Many people I talked to found her credible and believable, even if the university insisted it couldn’t confirm her story.

John Taylor, a professor in the English Department, and department secretary Kathie Prahl offered glimpses into the health issues that still afflict staff and students in Scobey Hall, even as the university scrambles to move them into different quarters.

That willingness to talk on the record made this a story, which is scheduled to run Sunday in the Argus Leader.

But the same is true of Provost Laurie Stenberg Nichols and Dean Kattelmann, assistant vice president for facilities at SDSU. They didn’t dodge any of my questions. They know they have had mold and mildew problems on their campus. They are promising a remedy to that and not retribution.

Some people will believe that. Some people won’t.

“I think it’s one of the significant strengths of our current provost, Laurie Nichols, and Dennis Papini, dean of the College of Arts and Science, that you will never have to fear retribution for speaking your mind,” McEntee told me. “The way they have responded to this particular incident is nothing short of remarkable in my estimation.”

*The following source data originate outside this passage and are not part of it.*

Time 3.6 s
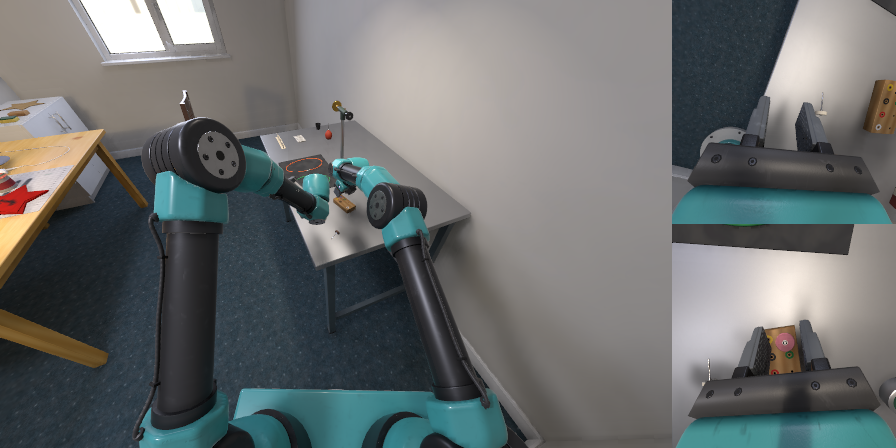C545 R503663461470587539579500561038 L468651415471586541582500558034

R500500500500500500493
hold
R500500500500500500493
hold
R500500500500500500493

Will everyone agree with that? I’m not holding my breath.

I do believe there have been environmental problems in some of the aging buildings where faculty and staff work at SDSU. I do believe Nichols, Kattelmann, Papini and the others are trying to address it.

Unless you are willing to step forward like Marlys Bohn did and identify the problem with real support, I’m not sure how anyone can believe otherwise.